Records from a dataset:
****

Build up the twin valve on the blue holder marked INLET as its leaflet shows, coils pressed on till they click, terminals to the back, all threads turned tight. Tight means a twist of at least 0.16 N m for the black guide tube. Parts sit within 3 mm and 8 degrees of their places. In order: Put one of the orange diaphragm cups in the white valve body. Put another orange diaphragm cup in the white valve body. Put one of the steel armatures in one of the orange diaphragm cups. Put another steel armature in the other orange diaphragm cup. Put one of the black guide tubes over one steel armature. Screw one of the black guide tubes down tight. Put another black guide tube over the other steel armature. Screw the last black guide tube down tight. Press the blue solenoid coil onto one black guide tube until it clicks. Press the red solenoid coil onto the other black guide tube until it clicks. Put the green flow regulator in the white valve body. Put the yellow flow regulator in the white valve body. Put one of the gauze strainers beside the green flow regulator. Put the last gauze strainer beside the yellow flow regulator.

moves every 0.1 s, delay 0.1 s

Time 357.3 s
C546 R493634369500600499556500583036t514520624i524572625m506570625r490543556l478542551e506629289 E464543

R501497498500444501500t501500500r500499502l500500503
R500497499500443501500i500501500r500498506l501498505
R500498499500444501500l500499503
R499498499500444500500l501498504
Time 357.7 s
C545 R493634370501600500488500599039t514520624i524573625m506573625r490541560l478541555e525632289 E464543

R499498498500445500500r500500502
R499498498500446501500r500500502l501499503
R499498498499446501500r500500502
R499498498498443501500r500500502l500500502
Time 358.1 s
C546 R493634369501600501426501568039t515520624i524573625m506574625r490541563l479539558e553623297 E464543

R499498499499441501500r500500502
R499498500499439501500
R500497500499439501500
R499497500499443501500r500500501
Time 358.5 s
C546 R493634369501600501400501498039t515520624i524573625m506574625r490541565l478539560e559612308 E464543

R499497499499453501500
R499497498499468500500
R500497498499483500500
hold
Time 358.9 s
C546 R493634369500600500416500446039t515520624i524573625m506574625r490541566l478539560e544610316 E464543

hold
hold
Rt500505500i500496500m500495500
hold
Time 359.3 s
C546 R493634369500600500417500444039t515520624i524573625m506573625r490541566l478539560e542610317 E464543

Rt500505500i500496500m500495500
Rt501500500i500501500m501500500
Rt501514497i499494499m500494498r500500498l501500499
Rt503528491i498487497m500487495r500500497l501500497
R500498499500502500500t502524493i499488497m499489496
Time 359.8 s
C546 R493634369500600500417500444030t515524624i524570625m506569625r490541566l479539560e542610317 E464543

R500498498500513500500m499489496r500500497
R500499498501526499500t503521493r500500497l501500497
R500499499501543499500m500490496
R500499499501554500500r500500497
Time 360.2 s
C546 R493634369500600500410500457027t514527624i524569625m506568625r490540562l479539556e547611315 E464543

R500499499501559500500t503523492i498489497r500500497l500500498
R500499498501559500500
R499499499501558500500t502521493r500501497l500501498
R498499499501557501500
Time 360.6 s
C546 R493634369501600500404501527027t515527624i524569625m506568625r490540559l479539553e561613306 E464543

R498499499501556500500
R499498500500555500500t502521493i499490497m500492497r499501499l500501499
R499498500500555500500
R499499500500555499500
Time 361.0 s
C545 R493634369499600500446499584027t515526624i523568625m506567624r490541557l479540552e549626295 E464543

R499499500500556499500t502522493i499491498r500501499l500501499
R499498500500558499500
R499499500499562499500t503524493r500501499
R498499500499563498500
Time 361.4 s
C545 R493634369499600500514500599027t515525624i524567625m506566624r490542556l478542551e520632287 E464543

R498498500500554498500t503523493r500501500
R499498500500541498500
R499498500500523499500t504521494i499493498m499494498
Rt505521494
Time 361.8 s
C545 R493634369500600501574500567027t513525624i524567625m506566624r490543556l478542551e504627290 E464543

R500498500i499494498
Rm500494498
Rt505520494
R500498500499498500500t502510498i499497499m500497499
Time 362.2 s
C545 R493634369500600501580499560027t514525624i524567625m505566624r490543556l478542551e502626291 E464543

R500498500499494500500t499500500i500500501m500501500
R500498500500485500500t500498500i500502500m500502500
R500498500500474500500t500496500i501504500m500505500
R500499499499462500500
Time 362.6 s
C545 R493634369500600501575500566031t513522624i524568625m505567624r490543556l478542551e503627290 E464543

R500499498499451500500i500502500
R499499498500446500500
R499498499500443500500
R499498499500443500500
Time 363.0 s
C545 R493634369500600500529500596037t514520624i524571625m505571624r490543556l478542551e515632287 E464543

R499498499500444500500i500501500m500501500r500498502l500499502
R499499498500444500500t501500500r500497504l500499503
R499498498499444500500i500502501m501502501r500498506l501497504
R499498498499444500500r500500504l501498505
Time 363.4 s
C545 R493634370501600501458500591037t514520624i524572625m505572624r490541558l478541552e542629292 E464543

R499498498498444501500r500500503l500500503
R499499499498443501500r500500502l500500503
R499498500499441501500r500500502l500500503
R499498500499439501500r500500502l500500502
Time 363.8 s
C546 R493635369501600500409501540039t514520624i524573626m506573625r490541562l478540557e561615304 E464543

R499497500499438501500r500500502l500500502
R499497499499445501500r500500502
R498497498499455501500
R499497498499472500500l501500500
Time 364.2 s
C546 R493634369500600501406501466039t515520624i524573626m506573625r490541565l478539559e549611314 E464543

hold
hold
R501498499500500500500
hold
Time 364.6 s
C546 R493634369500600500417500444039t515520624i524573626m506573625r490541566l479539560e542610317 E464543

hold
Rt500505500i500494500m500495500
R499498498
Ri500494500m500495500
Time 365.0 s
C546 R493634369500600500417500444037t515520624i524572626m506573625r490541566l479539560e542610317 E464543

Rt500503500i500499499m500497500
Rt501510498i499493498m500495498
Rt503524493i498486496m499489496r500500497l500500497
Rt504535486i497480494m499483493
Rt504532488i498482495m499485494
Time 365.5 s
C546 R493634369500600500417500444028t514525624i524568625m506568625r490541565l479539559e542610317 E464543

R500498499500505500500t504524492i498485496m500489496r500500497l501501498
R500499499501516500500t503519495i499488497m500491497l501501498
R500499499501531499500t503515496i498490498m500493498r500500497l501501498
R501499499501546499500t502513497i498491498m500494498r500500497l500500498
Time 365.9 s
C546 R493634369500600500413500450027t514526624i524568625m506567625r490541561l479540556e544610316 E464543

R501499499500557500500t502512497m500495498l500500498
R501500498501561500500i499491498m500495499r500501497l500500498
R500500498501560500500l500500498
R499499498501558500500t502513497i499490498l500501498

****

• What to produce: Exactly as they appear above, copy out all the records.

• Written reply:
Build up the twin valve on the blue holder marked INLET as its leaflet shows, coils pressed on till they click, terminals to the back, all threads turned tight. Tight means a twist of at least 0.16 N m for the black guide tube. Parts sit within 3 mm and 8 degrees of their places. In order: Put one of the orange diaphragm cups in the white valve body. Put another orange diaphragm cup in the white valve body. Put one of the steel armatures in one of the orange diaphragm cups. Put another steel armature in the other orange diaphragm cup. Put one of the black guide tubes over one steel armature. Screw one of the black guide tubes down tight. Put another black guide tube over the other steel armature. Screw the last black guide tube down tight. Press the blue solenoid coil onto one black guide tube until it clicks. Press the red solenoid coil onto the other black guide tube until it clicks. Put the green flow regulator in the white valve body. Put the yellow flow regulator in the white valve body. Put one of the gauze strainers beside the green flow regulator. Put the last gauze strainer beside the yellow flow regulator.

moves every 0.1 s, delay 0.1 s

Time 357.3 s
C546 R493634369500600499556500583036t514520624i524572625m506570625r490543556l478542551e506629289 E464543

R501497498500444501500t501500500r500499502l500500503
R500497499500443501500i500501500r500498506l501498505
R500498499500444501500l500499503
R499498499500444500500l501498504
Time 357.7 s
C545 R493634370501600500488500599039t514520624i524573625m506573625r490541560l478541555e525632289 E464543

R499498498500445500500r500500502
R499498498500446501500r500500502l501499503
R499498498499446501500r500500502
R499498498498443501500r500500502l500500502
Time 358.1 s
C546 R493634369501600501426501568039t515520624i524573625m506574625r490541563l479539558e553623297 E464543

R499498499499441501500r500500502
R499498500499439501500
R500497500499439501500
R499497500499443501500r500500501
Time 358.5 s
C546 R493634369501600501400501498039t515520624i524573625m506574625r490541565l478539560e559612308 E464543

R499497499499453501500
R499497498499468500500
R500497498499483500500
hold
Time 358.9 s
C546 R493634369500600500416500446039t515520624i524573625m506574625r490541566l478539560e544610316 E464543

hold
hold
Rt500505500i500496500m500495500
hold
Time 359.3 s
C546 R493634369500600500417500444039t515520624i524573625m506573625r490541566l478539560e542610317 E464543

Rt500505500i500496500m500495500
Rt501500500i500501500m501500500
Rt501514497i499494499m500494498r500500498l501500499
Rt503528491i498487497m500487495r500500497l501500497
R500498499500502500500t502524493i499488497m499489496
Time 359.8 s
C546 R493634369500600500417500444030t515524624i524570625m506569625r490541566l479539560e542610317 E464543

R500498498500513500500m499489496r500500497
R500499498501526499500t503521493r500500497l501500497
R500499499501543499500m500490496
R500499499501554500500r500500497
Time 360.2 s
C546 R493634369500600500410500457027t514527624i524569625m506568625r490540562l479539556e547611315 E464543

R500499499501559500500t503523492i498489497r500500497l500500498
R500499498501559500500
R499499499501558500500t502521493r500501497l500501498
R498499499501557501500
Time 360.6 s
C546 R493634369501600500404501527027t515527624i524569625m506568625r490540559l479539553e561613306 E464543

R498499499501556500500
R499498500500555500500t502521493i499490497m500492497r499501499l500501499
R499498500500555500500
R499499500500555499500
Time 361.0 s
C545 R493634369499600500446499584027t515526624i523568625m506567624r490541557l479540552e549626295 E464543

R499499500500556499500t502522493i499491498r500501499l500501499
R499498500500558499500
R499499500499562499500t503524493r500501499
R498499500499563498500
Time 361.4 s
C545 R493634369499600500514500599027t515525624i524567625m506566624r490542556l478542551e520632287 E464543

R498498500500554498500t503523493r500501500
R499498500500541498500
R499498500500523499500t504521494i499493498m499494498
Rt505521494
Time 361.8 s
C545 R493634369500600501574500567027t513525624i524567625m506566624r490543556l478542551e504627290 E464543

R500498500i499494498
Rm500494498
Rt505520494
R500498500499498500500t502510498i499497499m500497499
Time 362.2 s
C545 R493634369500600501580499560027t514525624i524567625m505566624r490543556l478542551e502626291 E464543

R500498500499494500500t499500500i500500501m500501500
R500498500500485500500t500498500i500502500m500502500
R500498500500474500500t500496500i501504500m500505500
R500499499499462500500
Time 362.6 s
C545 R493634369500600501575500566031t513522624i524568625m505567624r490543556l478542551e503627290 E464543

R500499498499451500500i500502500
R499499498500446500500
R499498499500443500500
R499498499500443500500
Time 363.0 s
C545 R493634369500600500529500596037t514520624i524571625m505571624r490543556l478542551e515632287 E464543

R499498499500444500500i500501500m500501500r500498502l500499502
R499499498500444500500t501500500r500497504l500499503
R499498498499444500500i500502501m501502501r500498506l501497504
R499498498499444500500r500500504l501498505
Time 363.4 s
C545 R493634370501600501458500591037t514520624i524572625m505572624r490541558l478541552e542629292 E464543

R499498498498444501500r500500503l500500503
R499499499498443501500r500500502l500500503
R499498500499441501500r500500502l500500503
R499498500499439501500r500500502l500500502
Time 363.8 s
C546 R493635369501600500409501540039t514520624i524573626m506573625r490541562l478540557e561615304 E464543

R499497500499438501500r500500502l500500502
R499497499499445501500r500500502
R498497498499455501500
R499497498499472500500l501500500
Time 364.2 s
C546 R493634369500600501406501466039t515520624i524573626m506573625r490541565l478539559e549611314 E464543

hold
hold
R501498499500500500500
hold
Time 364.6 s
C546 R493634369500600500417500444039t515520624i524573626m506573625r490541566l479539560e542610317 E464543

hold
Rt500505500i500494500m500495500
R499498498
Ri500494500m500495500
Time 365.0 s
C546 R493634369500600500417500444037t515520624i524572626m506573625r490541566l479539560e542610317 E464543

Rt500503500i500499499m500497500
Rt501510498i499493498m500495498
Rt503524493i498486496m499489496r500500497l500500497
Rt504535486i497480494m499483493
Rt504532488i498482495m499485494
Time 365.5 s
C546 R493634369500600500417500444028t514525624i524568625m506568625r490541565l479539559e542610317 E464543

R500498499500505500500t504524492i498485496m500489496r500500497l501501498
R500499499501516500500t503519495i499488497m500491497l501501498
R500499499501531499500t503515496i498490498m500493498r500500497l501501498
R501499499501546499500t502513497i498491498m500494498r500500497l500500498
Time 365.9 s
C546 R493634369500600500413500450027t514526624i524568625m506567625r490541561l479540556e544610316 E464543

R501499499500557500500t502512497m500495498l500500498
R501500498501561500500i499491498m500495499r500501497l500500498
R500500498501560500500l500500498
R499499498501558500500t502513497i499490498l500501498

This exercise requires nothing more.